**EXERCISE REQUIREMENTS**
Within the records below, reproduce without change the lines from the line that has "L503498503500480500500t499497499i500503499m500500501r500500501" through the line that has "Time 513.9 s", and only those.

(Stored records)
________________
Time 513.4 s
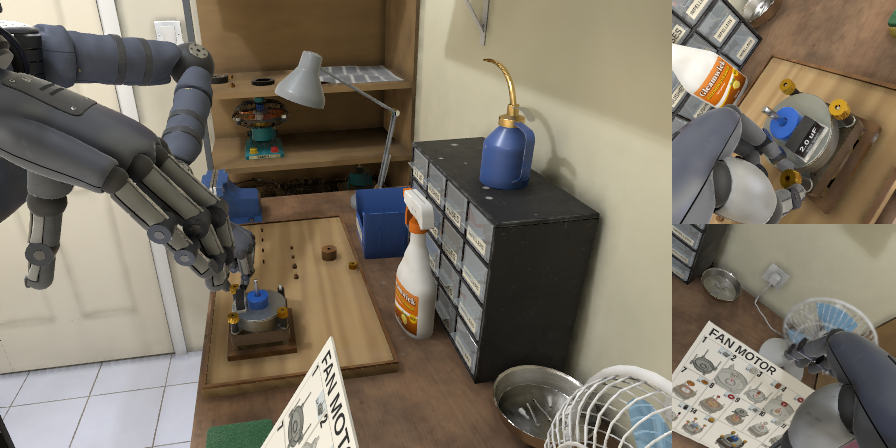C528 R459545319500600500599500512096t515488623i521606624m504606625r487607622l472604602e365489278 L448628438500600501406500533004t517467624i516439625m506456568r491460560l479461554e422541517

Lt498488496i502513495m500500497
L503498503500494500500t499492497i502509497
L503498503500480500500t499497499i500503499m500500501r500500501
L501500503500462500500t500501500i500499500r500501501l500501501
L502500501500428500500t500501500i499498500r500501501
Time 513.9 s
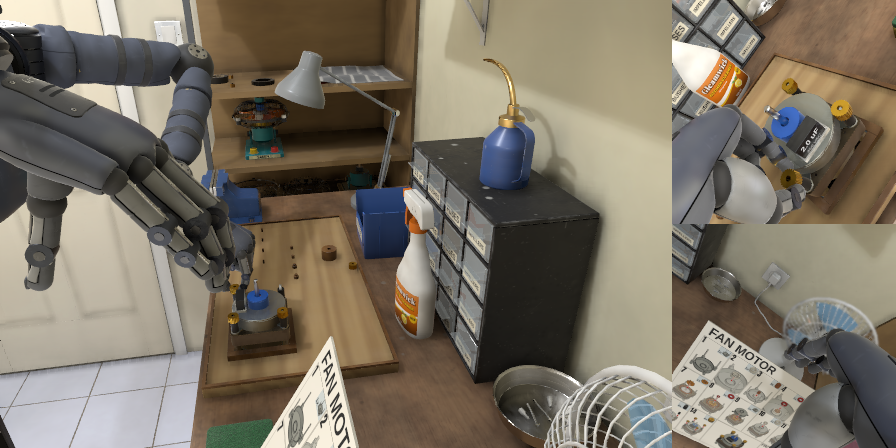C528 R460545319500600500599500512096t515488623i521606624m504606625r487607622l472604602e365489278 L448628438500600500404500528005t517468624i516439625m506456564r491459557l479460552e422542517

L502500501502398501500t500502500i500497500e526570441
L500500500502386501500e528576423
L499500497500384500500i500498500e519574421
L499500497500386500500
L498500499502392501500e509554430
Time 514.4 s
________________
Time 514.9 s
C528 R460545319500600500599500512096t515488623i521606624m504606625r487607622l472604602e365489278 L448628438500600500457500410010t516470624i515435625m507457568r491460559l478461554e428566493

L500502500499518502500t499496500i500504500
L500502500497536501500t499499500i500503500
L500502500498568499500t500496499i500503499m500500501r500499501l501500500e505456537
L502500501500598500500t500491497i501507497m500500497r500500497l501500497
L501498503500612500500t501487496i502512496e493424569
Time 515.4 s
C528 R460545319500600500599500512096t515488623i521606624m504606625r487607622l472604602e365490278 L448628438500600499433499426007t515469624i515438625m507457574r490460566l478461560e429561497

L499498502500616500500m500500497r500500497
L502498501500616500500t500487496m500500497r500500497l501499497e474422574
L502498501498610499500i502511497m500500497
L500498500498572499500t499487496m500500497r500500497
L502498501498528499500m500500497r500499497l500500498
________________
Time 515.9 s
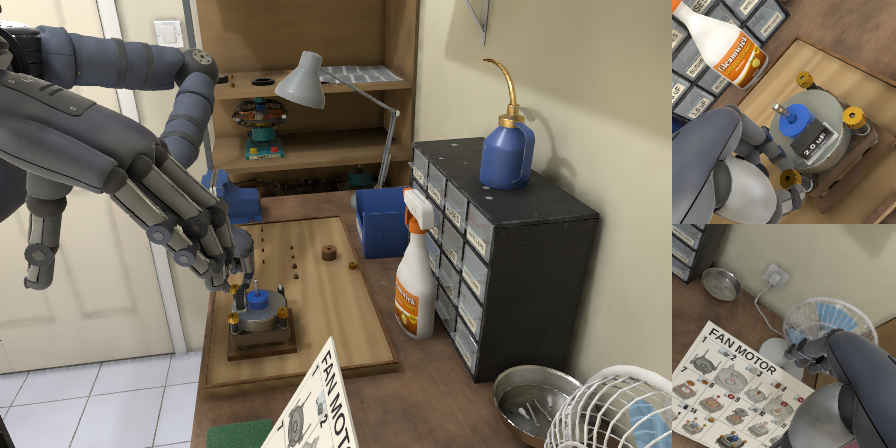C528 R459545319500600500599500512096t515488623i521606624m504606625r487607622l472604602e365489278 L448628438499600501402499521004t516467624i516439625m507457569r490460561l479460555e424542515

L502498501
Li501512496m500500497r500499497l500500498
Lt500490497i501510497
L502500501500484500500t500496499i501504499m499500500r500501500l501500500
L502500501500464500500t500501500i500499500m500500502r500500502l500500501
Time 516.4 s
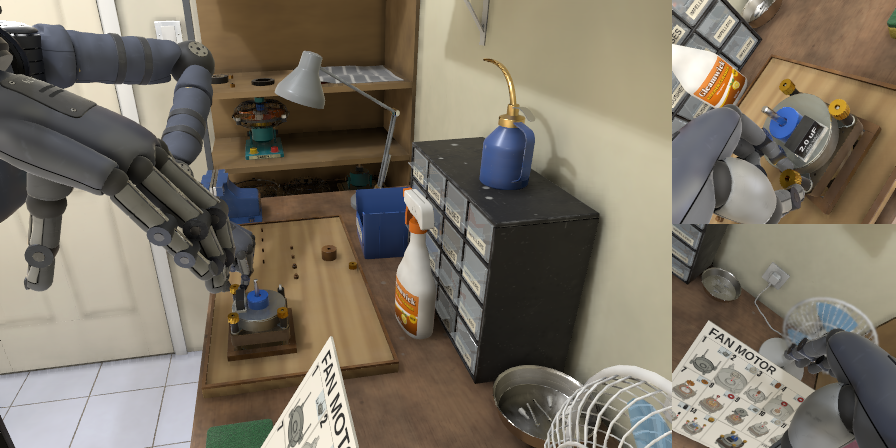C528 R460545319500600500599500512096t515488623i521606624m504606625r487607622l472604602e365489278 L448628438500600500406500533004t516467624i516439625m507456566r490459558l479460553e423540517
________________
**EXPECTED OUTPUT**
L503498503500480500500t499497499i500503499m500500501r500500501
L501500503500462500500t500501500i500499500r500501501l500501501
L502500501500428500500t500501500i499498500r500501501
Time 513.9 s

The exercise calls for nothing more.